Manipulating block copolymer self-assemblies in bulk and thin films by thermal and solvent annealing

Gu, Weiyin

01 January 2013

The self–assembly of block copolymers (BCPs) into well–ordered nanoscopic arrays holds promise for new technological breakthroughs as templates and scaffolds for the fabrication of nanostructured materials. It is essential to establish convenient approaches to control the morphology of BCPs, since some applications require addressability, the BCP microdomains must be perfectly aligned and oriented. The theme of this thesis is the use of external forces, specifically thermal and solvent annealing, to guide the self–assembly of BCPs to obtain microphase separated morphologies for different applications. Three representative BCP systems, having lamellar, cylindrical and spherical microdomains are discussed. First, the self–assembly of lamella–forming brush block copolymers (BrBCPs) having polylactide (PLA) and polystyrene (PS) side chains were studied in the bulk and in thin films. The domain size increased approximately linearly with the molecular weight of the backbone, which indicated that the backbone was in an extended conformation that was confirmed theoretically. In situ small angle x–ray scattering (SAXS) measurements indicated that the self–assembly of the BrBCPs was quite rapid, due to the rigid nature of the backbone chain, Second, the directed self–assembly of cylinder–forming polystyrene–block–poly(ethylene oxide)s (PS–b–PEOs) in thin films were investigated.
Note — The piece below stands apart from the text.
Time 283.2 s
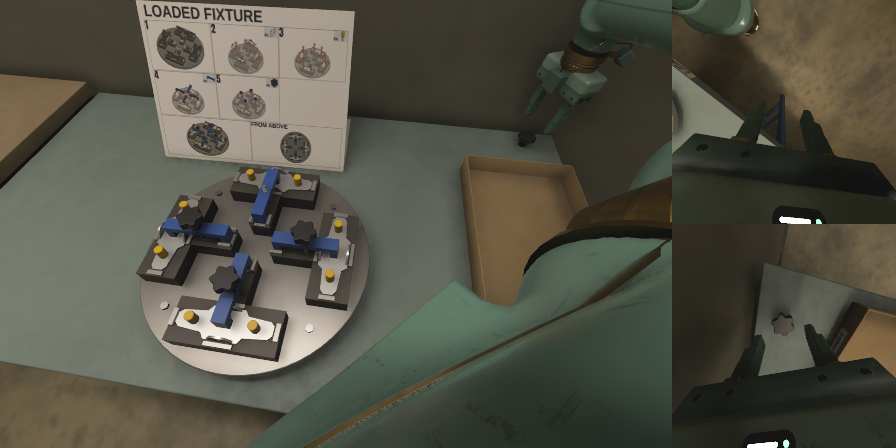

The polymer–surface interactions were tuned by hydroxyl end–functionalized polymers, so that the orientation of the PS–b–PEO microdomains was controlled during thermal annealing. Cylindrical PEO microdomains embedded in a PS matrix orientated normal to the silicon substrates were observed over a wide processing window when the substrates were modified by PS– b–PEO BCPs. PS–b–PEOs with an o–nitrobenzyl ester junction point (PS–hν –PEOs) were used to fabricate nanoscopic dot and line patterns having long–range lateral order. The cylindrical BCP microdomains were oriented perpendicular or parallel to the silicon substrates by varying the solvent annealing conditions. The third BCP system examined in this study was a sphere–forming polystyrene–block–polydimethylsiloxane (PS–b–PDMS). Solvent annealing in N–methyl–2–pyrrolidone was used to direct the self–assembly of the spherical microdomains into high areal density arrays on flat Si substrates, PS modified substrates and lithographically patterned substrates, respectively.